Status: Accepted Date: 2025-12-28 Deciders: Hal Casteel Categories: Architecture, Backend, API


Context

CODITECT Document Management System requires a robust API layer to expose document management, semantic search, and analytics capabilities. The API must support:

Requirements

  1. High-Performance Vector Search: Sub-100ms p95 latency for semantic search queries
  2. Async Database Operations: Non-blocking PostgreSQL (pgvector) and Redis operations
  3. Real-Time Embedding Generation: Concurrent calls to OpenAI/Anthropic embedding APIs
  4. Multi-Tenant Isolation: Secure tenant separation with proper authentication
  5. API Documentation: Auto-generated OpenAPI/Swagger documentation
  6. Type Safety: Strong typing for request/response validation
  7. Production Readiness: Battle-tested for enterprise deployment

Constraints

  • Must integrate with existing Python ML/AI ecosystem (embeddings, vector operations)
  • Must support async patterns for I/O-bound operations
  • Must provide automatic request validation
  • Must generate API documentation without manual maintenance
  • Must have proven production track record at scale

Decision

We will use FastAPI as the primary web framework for the CODITECT Document Management System API because it provides the optimal combination of async performance, type safety, automatic documentation, and Python ecosystem integration required for our semantic search and document management use cases.


Alternatives Considered

1. Django REST Framework (DRF)

Pros:

  • Mature, battle-tested framework
  • Excellent admin interface
  • Strong ORM integration
  • Large community and ecosystem

Cons:

  • Sync-first architecture (async support added later, not native)
  • Heavier footprint for API-only services
  • ORM doesn't natively support pgvector
  • Slower request processing compared to ASGI frameworks

Rejection Reason: Our use case requires async I/O for vector search, embedding APIs, and Redis operations. Django's sync-first architecture would require additional complexity for proper async handling.

2. Flask

Pros:

  • Lightweight and flexible
  • Simple to get started
  • Large extension ecosystem

Cons:

  • No native async support (requires additional libraries)
  • No built-in request validation
  • No automatic API documentation
  • Manual type checking required

Rejection Reason: Lacks native async support and automatic OpenAPI generation, which are critical for our requirements.

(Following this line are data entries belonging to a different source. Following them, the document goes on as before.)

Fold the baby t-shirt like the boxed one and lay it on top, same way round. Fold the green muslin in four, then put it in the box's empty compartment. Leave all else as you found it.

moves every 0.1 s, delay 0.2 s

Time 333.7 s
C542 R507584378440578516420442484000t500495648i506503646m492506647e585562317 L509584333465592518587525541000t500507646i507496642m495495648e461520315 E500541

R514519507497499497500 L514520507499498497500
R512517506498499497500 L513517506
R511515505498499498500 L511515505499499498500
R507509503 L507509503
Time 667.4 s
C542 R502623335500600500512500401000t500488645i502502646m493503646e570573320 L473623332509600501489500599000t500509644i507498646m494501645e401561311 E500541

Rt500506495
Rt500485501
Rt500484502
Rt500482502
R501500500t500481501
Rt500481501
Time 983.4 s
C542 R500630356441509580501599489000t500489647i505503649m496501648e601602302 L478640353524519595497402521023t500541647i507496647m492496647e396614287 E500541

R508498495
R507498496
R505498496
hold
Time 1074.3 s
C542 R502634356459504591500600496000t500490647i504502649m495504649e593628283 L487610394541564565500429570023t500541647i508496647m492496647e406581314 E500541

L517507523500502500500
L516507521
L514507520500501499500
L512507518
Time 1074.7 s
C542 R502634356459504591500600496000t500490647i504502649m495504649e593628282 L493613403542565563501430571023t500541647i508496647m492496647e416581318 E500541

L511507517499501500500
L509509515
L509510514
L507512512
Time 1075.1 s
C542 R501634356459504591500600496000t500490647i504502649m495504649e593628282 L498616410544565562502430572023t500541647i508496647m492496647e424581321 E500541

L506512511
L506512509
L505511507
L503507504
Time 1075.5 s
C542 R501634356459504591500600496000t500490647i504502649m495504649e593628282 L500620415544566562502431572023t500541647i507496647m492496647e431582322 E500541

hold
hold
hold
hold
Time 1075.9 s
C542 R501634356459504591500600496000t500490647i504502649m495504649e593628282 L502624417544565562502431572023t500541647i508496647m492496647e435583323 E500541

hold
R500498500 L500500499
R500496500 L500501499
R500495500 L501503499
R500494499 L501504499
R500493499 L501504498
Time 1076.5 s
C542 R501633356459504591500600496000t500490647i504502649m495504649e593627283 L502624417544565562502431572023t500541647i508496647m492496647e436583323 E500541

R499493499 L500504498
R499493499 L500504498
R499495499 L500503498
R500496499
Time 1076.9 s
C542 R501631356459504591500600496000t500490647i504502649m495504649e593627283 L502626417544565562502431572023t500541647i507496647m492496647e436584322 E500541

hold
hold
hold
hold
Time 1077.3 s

3. Starlette (FastAPI's Foundation)

Pros:

  • Maximum control and flexibility
  • Minimal overhead
  • Pure ASGI implementation

Cons:

  • No built-in request/response validation
  • No automatic OpenAPI generation
  • Requires more boilerplate code

Rejection Reason: Would require reimplementing features that FastAPI provides out of the box (Pydantic validation, OpenAPI generation).

4. gRPC (Python)

Pros:

  • Binary protocol (efficient)
  • Strong typing via Protocol Buffers
  • Excellent for microservices communication

Cons:

  • No browser client support without gateway
  • More complex tooling
  • Protocol Buffer management overhead

Rejection Reason: Our API needs to be consumable by web browsers and third-party integrations, which requires REST/HTTP. gRPC may be considered for internal service-to-service communication in future.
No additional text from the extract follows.